STR INT DEX CON WIS CHA TRIBE SIZE FAV. CLASS
GOBLIN -2 - 2 - - -2 40-400 Rogue
HOB-GOBLIN - - 2 2 - - 30-300 Fighter
BUGBEAR 4 - 2 2 - -2 0-20 Rogue
ORC 4 -2 - - -2 -2 30-100 Barbarian
HALF-ORC 2 -2 - - - -2 - Barbarian

Goblin Blacksmith from
Hellboy II: The Golden Army
Goblins only have an improved DEX stat but their Rogue class leanings lends nicely to the idea that they are tinkerers and inventors as well as skulking backstabbers.  This is supported in the Warhammer universe where the goblins are seen to be quite inventive in nature and get all manner of cool, if shoddily constructed, war machines like the Spear Chukka, the Skull Crusher and the Man Mangoler.  One of my favourite depictions of a goblin was in the movie Hellboy II: The Golden Army where the Elf King employed the goblins to manufacture an unstoppable army of robots to wage war on humanity. 

Another popular goblin trope is that of the Warg or Wolf riding goblin which suggests they have become accomplished animal handlers in order to seize a tactical advantage.  Using animals as beasts of burden and ultimately as a power source for machinery is a necessary step upon the ladder of technological evolution.

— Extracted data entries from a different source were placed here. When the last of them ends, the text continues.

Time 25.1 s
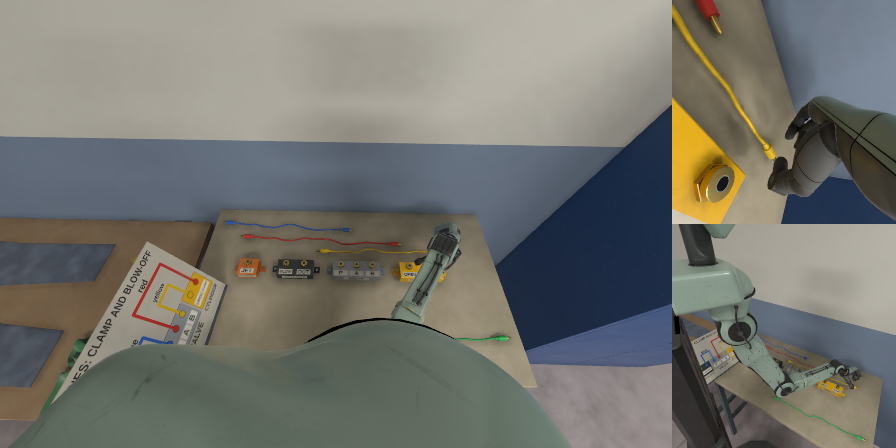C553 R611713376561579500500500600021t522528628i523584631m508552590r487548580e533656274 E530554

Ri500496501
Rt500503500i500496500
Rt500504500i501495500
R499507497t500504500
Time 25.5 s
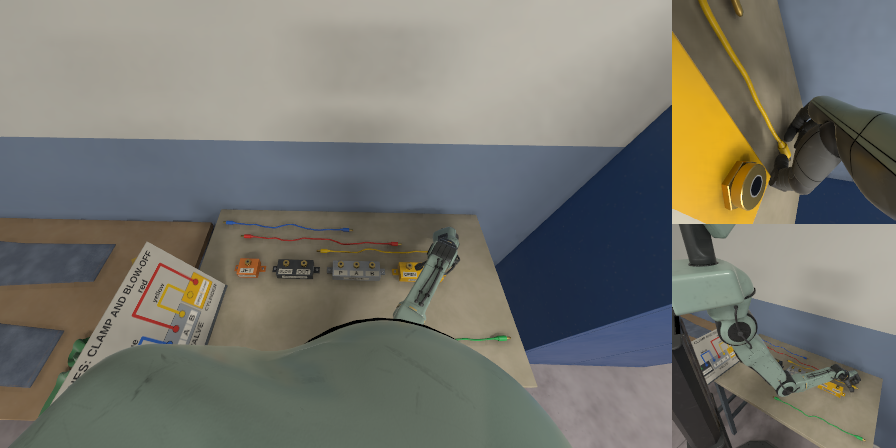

Hob-Goblins are slightly less numerous and do not suffer the CHA penalty which hints at a possible demi-human connection.  Their Fighter class makes them likely to resolve conflict through arms rather than cunning so I can quite happily see them being turned into some sort of specially bred warrior class.

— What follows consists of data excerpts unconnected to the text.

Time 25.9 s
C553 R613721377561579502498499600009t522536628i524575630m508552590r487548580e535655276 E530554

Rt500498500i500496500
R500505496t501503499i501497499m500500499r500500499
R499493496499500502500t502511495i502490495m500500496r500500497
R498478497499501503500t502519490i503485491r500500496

Bugbears are the rarest of all the goblins and their propensity for living in caves in very small tribes esssentially writes them off for me as a potential leader.

Orcs are basically big, strong, dumb, savage, barbarians and have significantly smaller tribe sizes than goblins which leads me to conclude that an organised goblin leader could control these creatures in small numbers if he found suitable forms of leverage as a reward for loyalty such as an addiction to a psychotropic brew or some other delicacy that the Orcs enjoyed but could not manufacture for themselves... human flesh perhaps?

Half-Orcs occupy an uncomfortable middle ground in my world, they are despised by both Humans and Orcs for not being Human or Orc enough but are an unhappy by-product of Orc raids.  I have already used a Half-Orc PC as an enslaved tracker and suspect that the goblins will have some sort of menial place for those Half-Orcs that escape the clutches of the their trueblood bretheren.

The Goblin King

Putting David Bowie's portrayal of the Goblin King Jhared aside, the concept of a Goblin King features in many myths and legends.  Some etymological research suggests that the word "Gob" or "Ghob" refers specifically to the King of the Gnomes and that Goblings are lesser gnomes.  I need a Goblin King to rule my Goblin Kingdom and see this role being filled by a goblin of unnatural intelligence, cunning and deceit.  A goblin society founded on the meritocrious principle that any goblin could rise to be the ruler through cunning, deceit and backstabbery might also produce a peculiar class of goblin politicians which I find perversely appealing.

Goblin King by Tristan HaoHao

Technology


In order cross the Straits of Desperation, my goblin war bands would need boats, these could be orc powered in the form of a bireme or longship, but if the goblins have started their own industrial revolution then a more fitting form of transport would be crude steamships.  My background for the goblin capital Tak Mor has this situated between the "Iron Tree Forest" which supplies the ore for smelting and the "Fetid Sea" which the goblins are polluting with their oil waste.

I am particularly enamoured by the Empire Landship models produced by Warhammer Forge.  I'm sure that any Wulfschlossonian villagers would be terrified if they saw one of these monstrosities lurching out of the sea on its paddle-wheels.

Marienburg Class Empire Landship - expertly painted by James Wappel
I know I'm not the first person to suggest the concept of intelligent goblins, but I feel that their current niche in the fantasy bestiary as monster minions just doesn't do them justice.